Macoron / piper.unity

Running text to speech model (Piper) in Unity3d on your local machine.
GNU General Public License v3.0
25 stars 4 forks source link

piper.unity

This is the Unity3d port of Piper text-to-speech (TTS) library. It provides fast, local, and high-quality speech generation for multiple languages. Inference is done by using Unity Sentis.

Supports only Windows x86-64.

Samples

https://github.com/Macoron/piper.unity/assets/6161335/7ab818f0-acd6-46cf-ab5b-09c847aca2dc

"en_US-lessac-medium" model tested on English text

https://github.com/Macoron/piper.unity/assets/6161335/fd6a5826-23e7-4dca-acdd-00469d71c882

"ru_RU-ruslan-medium" model tested on Russian text

Getting started

  1. Clone this repository and open it as a regular Unity project.
  2. Download a .onnx model file, such as en_US-lessac-medium.onnx
  3. Place it somewhere inside your Assets folder. Sentis should automatically transform it into model asset
  4. Open Assets/Piper/Samples/PiperSample scene in Unity Editor
  5. Find Piper GameObject and set PiperManager.Model field to previously downloaded model
  6. Press Play and test speech generation

You can find more piper models here. Each model comes with a model card describing the training dataset and license (for example en_US-lessac-medium model card).

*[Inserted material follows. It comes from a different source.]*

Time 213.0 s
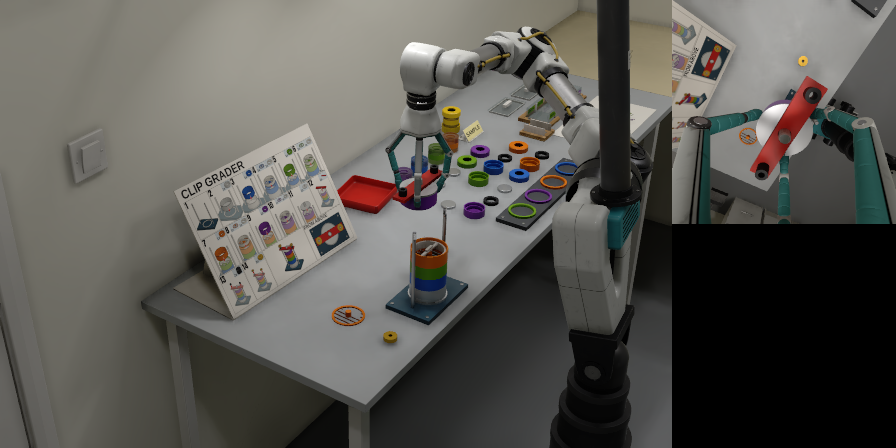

You would also need to set correct the "voice" (language code) and sample rate for the model. This can be find in json located near the model, like in en_US-lessac-medium.onnx.json.

License

piper.unity is released under the GPLv3 license.

It uses eSpeak NG compiled libraries and data which are under GPLv3 license.

It also uses Piper Phonemization fork compiled library which is under MIT license.

Models aren't included in this repository. Please contact the original model's creators to learn more about their licenses.